Upgrade still not going well…

I woke up this morning to find every screen logged into the server was showing “unable to contact the UPS” errors. One window was still responding a bit, and an “uptime” command showed the load average just a hair over 230, and rising.

After power cycling, I find the log shows that sometime around 2am, when the nightly cron jobs kick off, the second IDE controller started throwing errors again.

I’ve got to consider the following possibilities:

  • The hardware just miraculously decided to fail when I upgraded.
  • The hardware was always a little bit bad, but the 2.6 kernel notices the problem and the 2.4 kernel didn’t. OR
  • There is nothing wrong with the hardware and it’s a fault in the kernel

Tonight I’m going to have to go offline again, while I try booting with a Knoppix CD with a 2.4 kernel to test the hardware again. If that works, then I’m going to try 2.6 with no smp, and with the infamous “noapic” flag (whatever the hell that means).

My car, again.

As I wrote about in My car, the mother, my car recently required a huge amount of service because it was leaking oil. Well, it’s been about 1500 miles since then, and last night after 5 hours on the highway, I got a “oil pressure” warning light when turning at a traffic light. Oh oh. This morning it was making that clattering noise again. Oh oh. I bought some oil, and threw in two quarts. Then I changed, and it was still showing a quart down, so I threw in another. Un-fucking-believeable – they supposedly *fixed* the oil leak, and it went through 3 quarts in 500 miles?

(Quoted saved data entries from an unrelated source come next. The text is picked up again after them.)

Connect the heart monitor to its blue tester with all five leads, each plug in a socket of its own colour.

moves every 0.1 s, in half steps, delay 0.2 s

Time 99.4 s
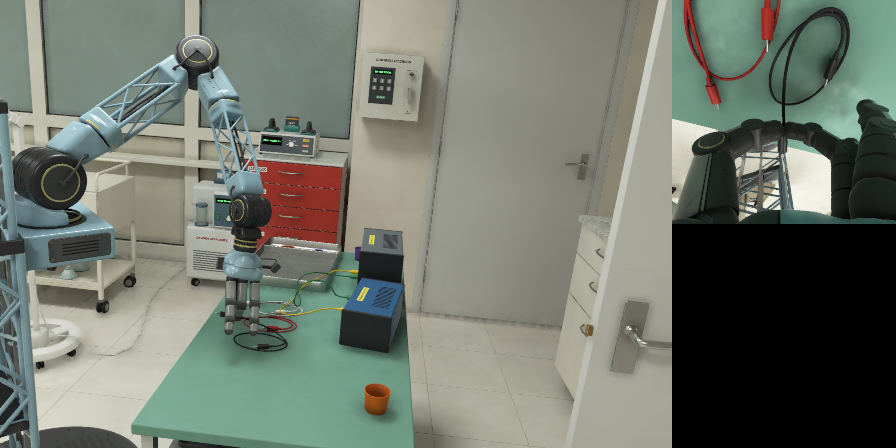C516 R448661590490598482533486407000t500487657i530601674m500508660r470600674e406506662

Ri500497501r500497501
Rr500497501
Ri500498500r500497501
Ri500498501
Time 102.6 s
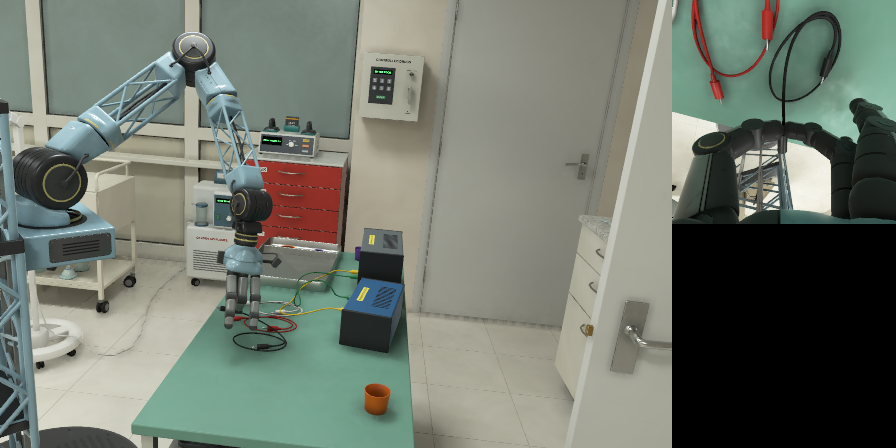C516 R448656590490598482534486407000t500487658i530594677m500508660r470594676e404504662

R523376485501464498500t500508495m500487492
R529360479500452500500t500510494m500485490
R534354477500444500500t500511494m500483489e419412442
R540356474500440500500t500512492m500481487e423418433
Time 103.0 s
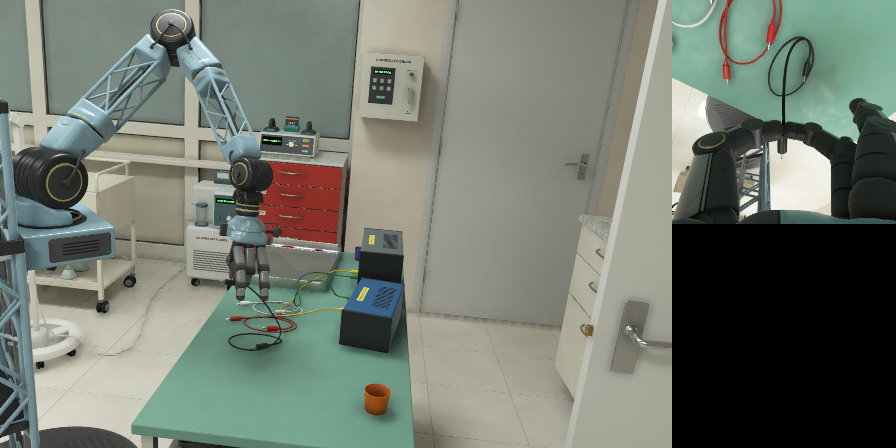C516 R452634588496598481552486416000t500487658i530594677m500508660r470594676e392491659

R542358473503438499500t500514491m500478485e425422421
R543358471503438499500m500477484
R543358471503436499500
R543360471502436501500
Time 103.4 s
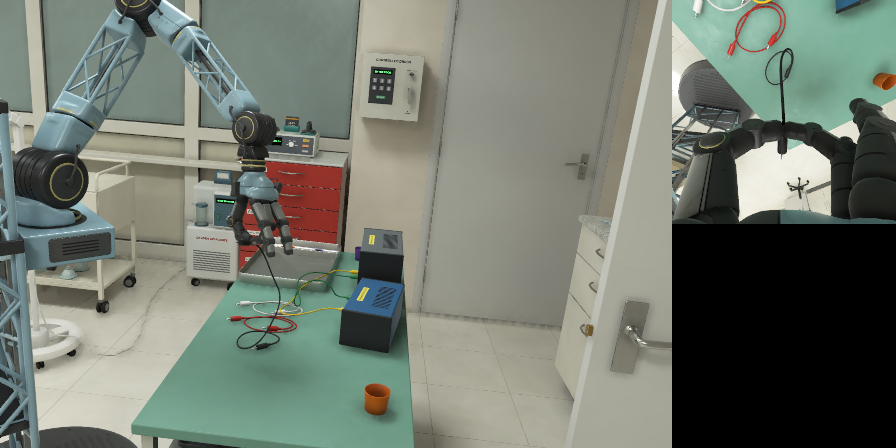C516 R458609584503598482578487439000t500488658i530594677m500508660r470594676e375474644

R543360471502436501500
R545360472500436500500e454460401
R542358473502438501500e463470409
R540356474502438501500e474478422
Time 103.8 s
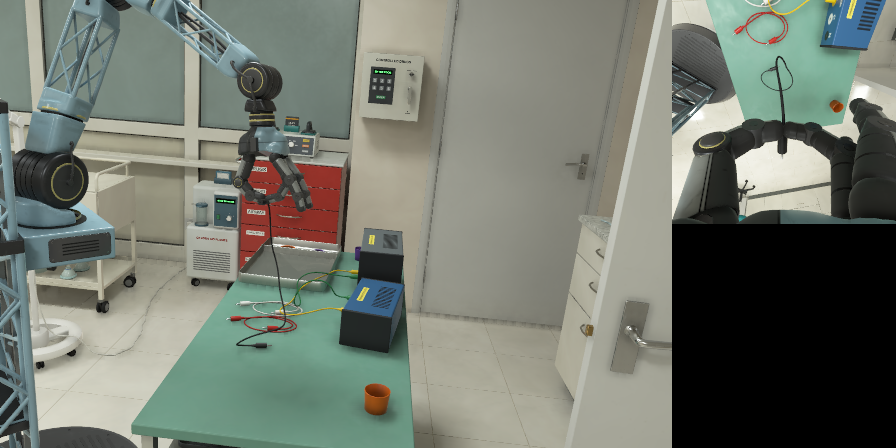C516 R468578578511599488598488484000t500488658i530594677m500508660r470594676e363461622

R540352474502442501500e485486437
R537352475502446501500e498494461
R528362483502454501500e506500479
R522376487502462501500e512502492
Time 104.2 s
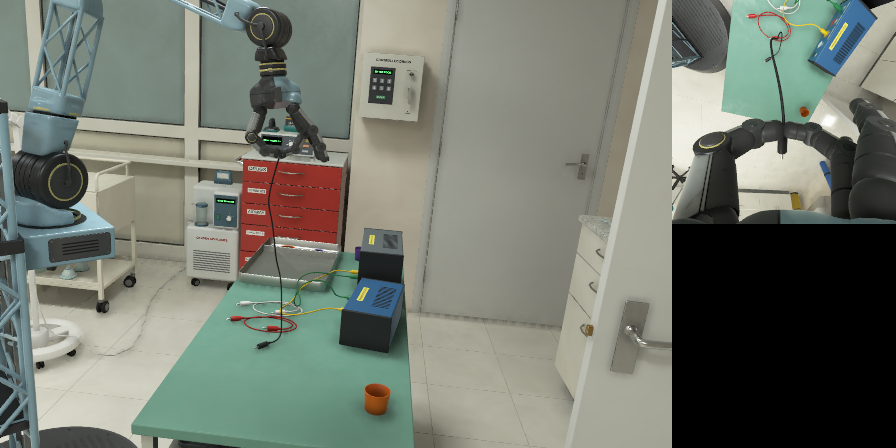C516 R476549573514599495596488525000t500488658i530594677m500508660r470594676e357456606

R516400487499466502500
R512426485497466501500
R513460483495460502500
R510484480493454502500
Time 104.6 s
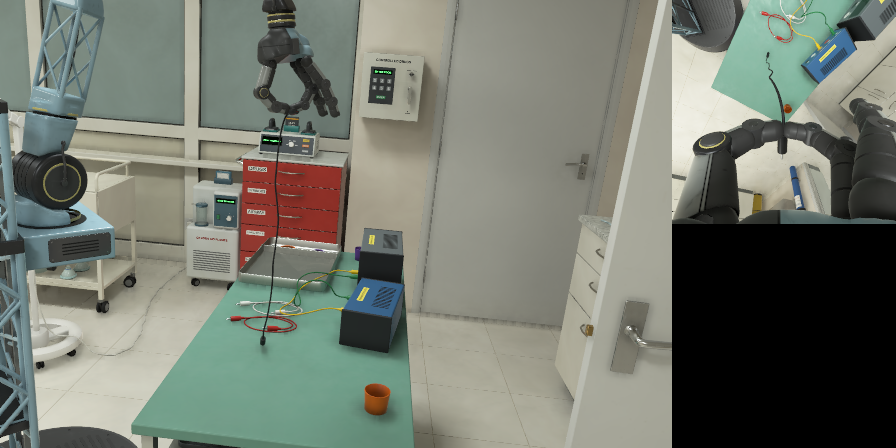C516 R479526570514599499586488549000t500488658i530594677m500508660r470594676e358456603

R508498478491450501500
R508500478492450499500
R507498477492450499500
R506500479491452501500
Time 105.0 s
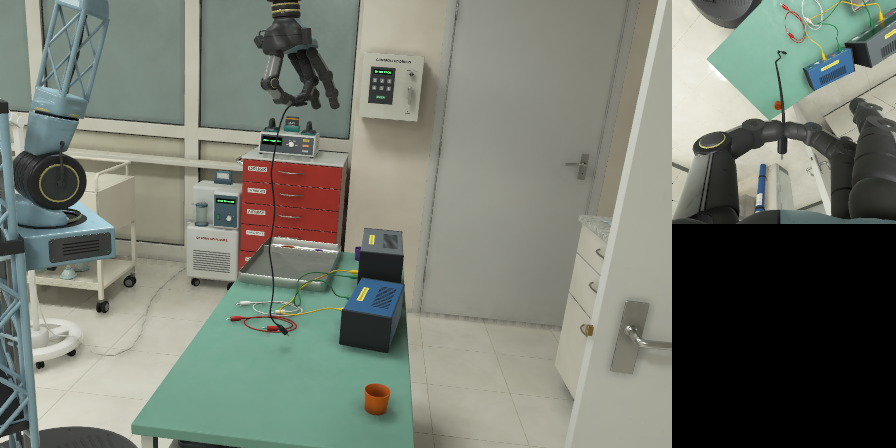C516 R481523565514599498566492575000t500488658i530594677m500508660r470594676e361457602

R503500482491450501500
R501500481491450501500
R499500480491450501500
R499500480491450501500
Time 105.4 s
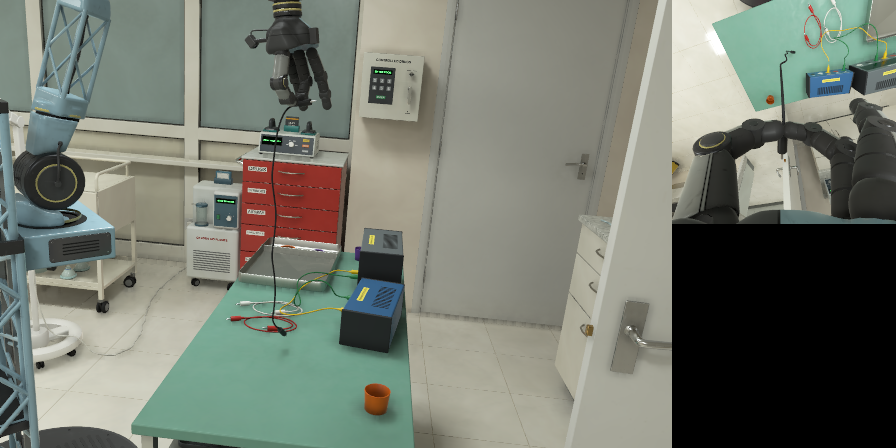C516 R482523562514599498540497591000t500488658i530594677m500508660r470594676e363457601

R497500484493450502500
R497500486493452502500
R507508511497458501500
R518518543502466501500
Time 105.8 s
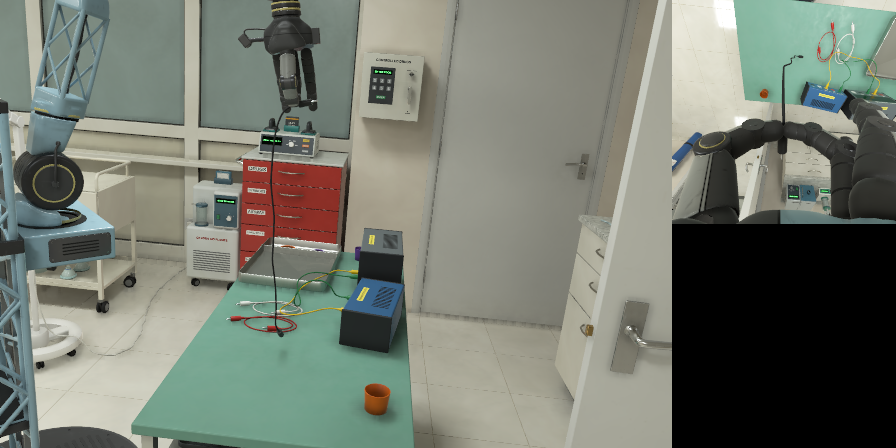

Even my VW Beetle wasn’t that bad when it had over 150,000 miles on it.

What I’m wasting my day on today…

This happens on RedHat 7.3 – haven’t tried on something more recent.

Assume you have a machine where root can rsh to localhost (yeah, I know, but the machine isn’t on a network where there are any users, so it’s not as bad as it could be.)


rsh localhost "/etc/init.d/snmpd restart; echo 'DONE'"

will echo the “DONE” but never return unless you hit ^C twice.


rsh localhost "/etc/init.d/snmpd restart

works as expected.

Now take a script that does rsh'es to a bunch of machines and runs apt-get on them (as well as on the local machine) and does various configuration tasks on both the local and the other systems, including restarting services. See script run. Now, take the entire script, and
put a


{
} 2>&1 | tee -a /var/log/upgrade.log

around the whole thing, and suddenly it never finishes.

See Paul waste his whole day trying different variations, each time requiring 45 minutes to put all the machines back to the version 3.3 configuration, and at least 20 minutes for the script to run. Can you say “bored and frustrated”, ladies and gentlemen?

And to top it all off, there’s an AIRMET for icing all along the route to Ottawa, so I won’t be flying after all.